Ingevolge artikel 6:9, eerste lid, van de Awb is een bezwaarschrift tijdig ingediend indien het voor het einde van de termijn is ontvangen.
Ingevolge het tweede lid van dit artikel is bij verzending per post een bezwaarschrift tijdig ingediend indien het vóór het einde van de bezwaartermijn ter post is bezorgd, mits het niet later dan een week na afloop van de bezwaartermijn is ontvangen.

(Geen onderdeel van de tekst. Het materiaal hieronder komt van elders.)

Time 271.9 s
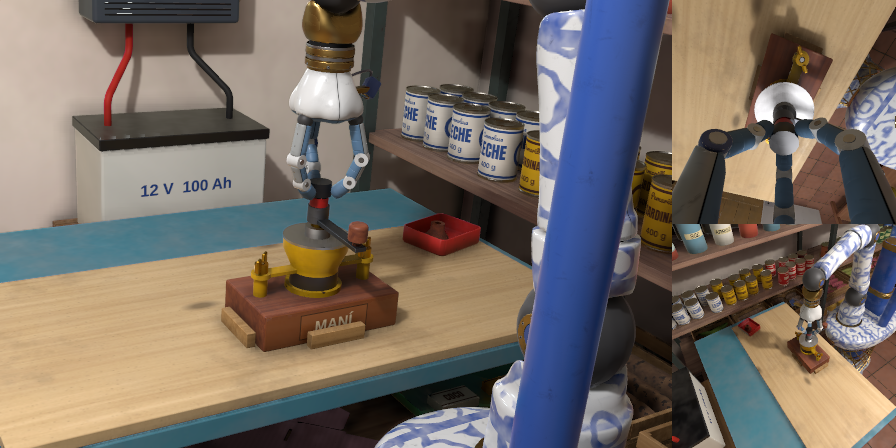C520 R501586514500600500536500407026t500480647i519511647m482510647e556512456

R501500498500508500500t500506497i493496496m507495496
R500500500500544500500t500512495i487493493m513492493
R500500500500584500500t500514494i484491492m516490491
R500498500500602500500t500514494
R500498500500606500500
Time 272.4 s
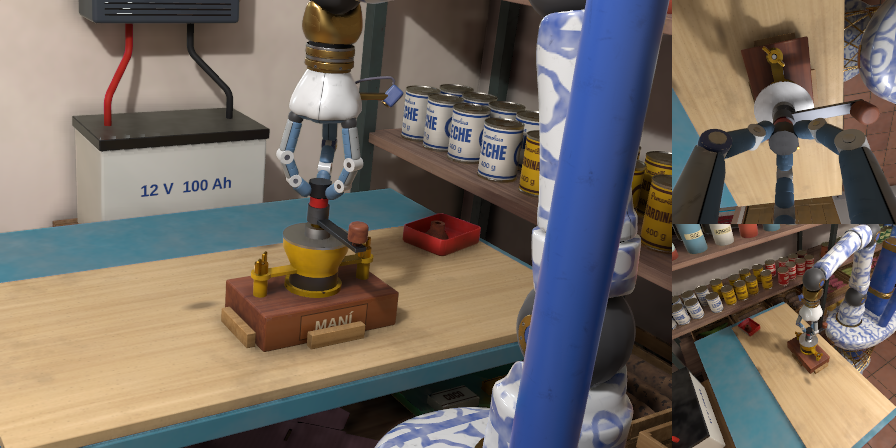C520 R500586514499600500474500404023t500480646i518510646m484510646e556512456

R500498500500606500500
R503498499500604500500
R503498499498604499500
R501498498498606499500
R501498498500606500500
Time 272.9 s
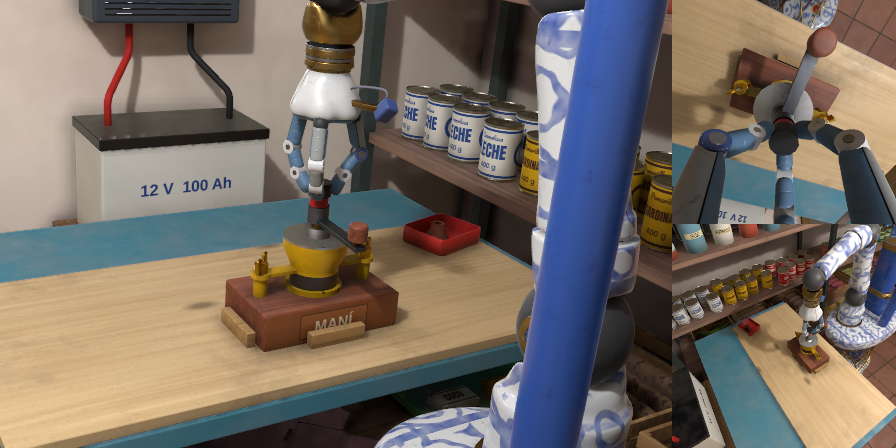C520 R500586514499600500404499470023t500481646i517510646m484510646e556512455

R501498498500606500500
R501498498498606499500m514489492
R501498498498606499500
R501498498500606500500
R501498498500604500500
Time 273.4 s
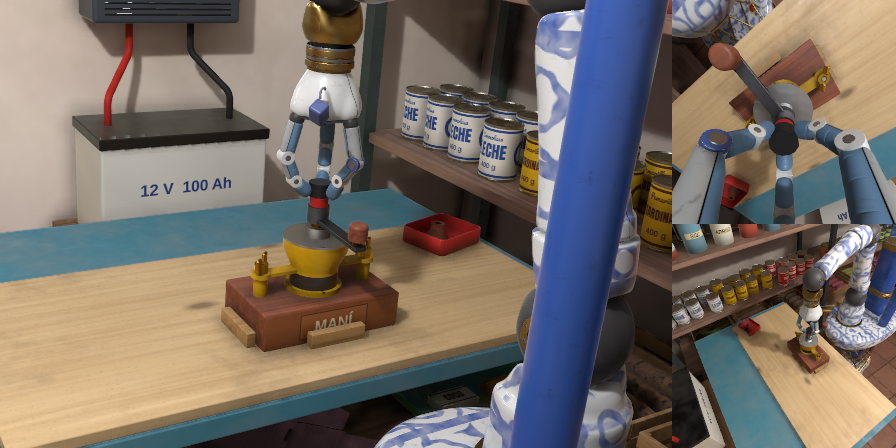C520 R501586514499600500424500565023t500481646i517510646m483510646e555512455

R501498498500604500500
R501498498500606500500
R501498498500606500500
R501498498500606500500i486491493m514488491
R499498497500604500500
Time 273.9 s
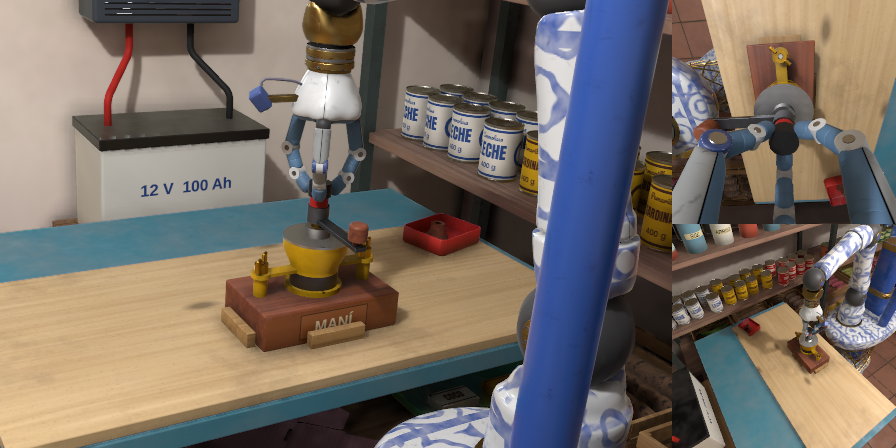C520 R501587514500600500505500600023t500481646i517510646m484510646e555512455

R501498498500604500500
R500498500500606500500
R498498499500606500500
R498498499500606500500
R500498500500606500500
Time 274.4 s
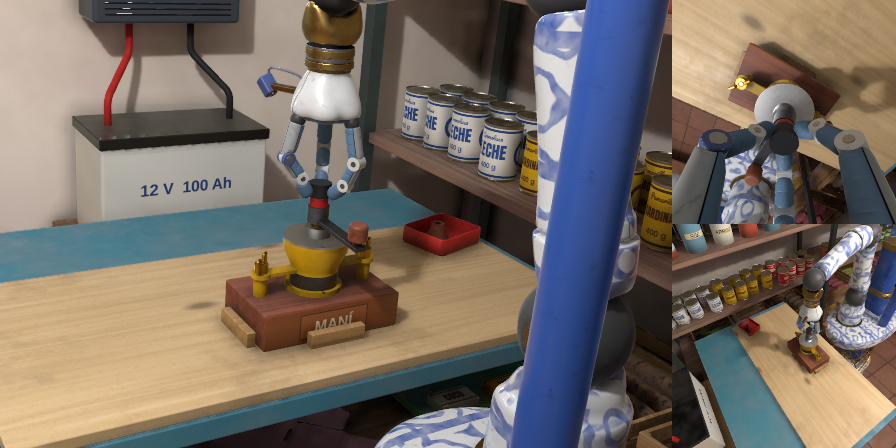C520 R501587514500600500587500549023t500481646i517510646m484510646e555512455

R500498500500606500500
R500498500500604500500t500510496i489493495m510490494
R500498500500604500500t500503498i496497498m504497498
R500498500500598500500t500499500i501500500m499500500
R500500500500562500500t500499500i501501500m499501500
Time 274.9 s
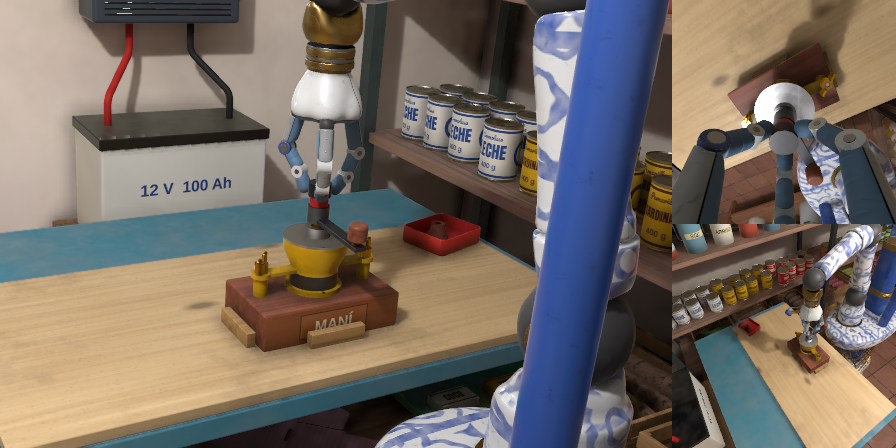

Ingevolge artikel 6:11 van de Awb blijft, ten aanzien van een na afloop van de termijn ingediend bezwaar- of beroepschrift, niet-ontvankelijkverklaring op grond daarvan achterwege, indien redelijkerwijs niet kan worden geoordeeld dat de indiener in verzuim is geweest.
Ziektewet (ZW)
Artikel 75j van de ZW luidt: deze paragraaf is van toepassing op geschillen van geneeskundige aard over het al dan niet bestaan of voortbestaan van ongeschiktheid tot werken.
Artikel 75k van de ZW bepaalt dat de termijn voor het indienen van een bezwaarschrift in een geschil als bedoeld in artikel 75j, in afwijking van artikel 6:7 van de Algemene wet bestuursrecht (Awb), twee weken bedraagt.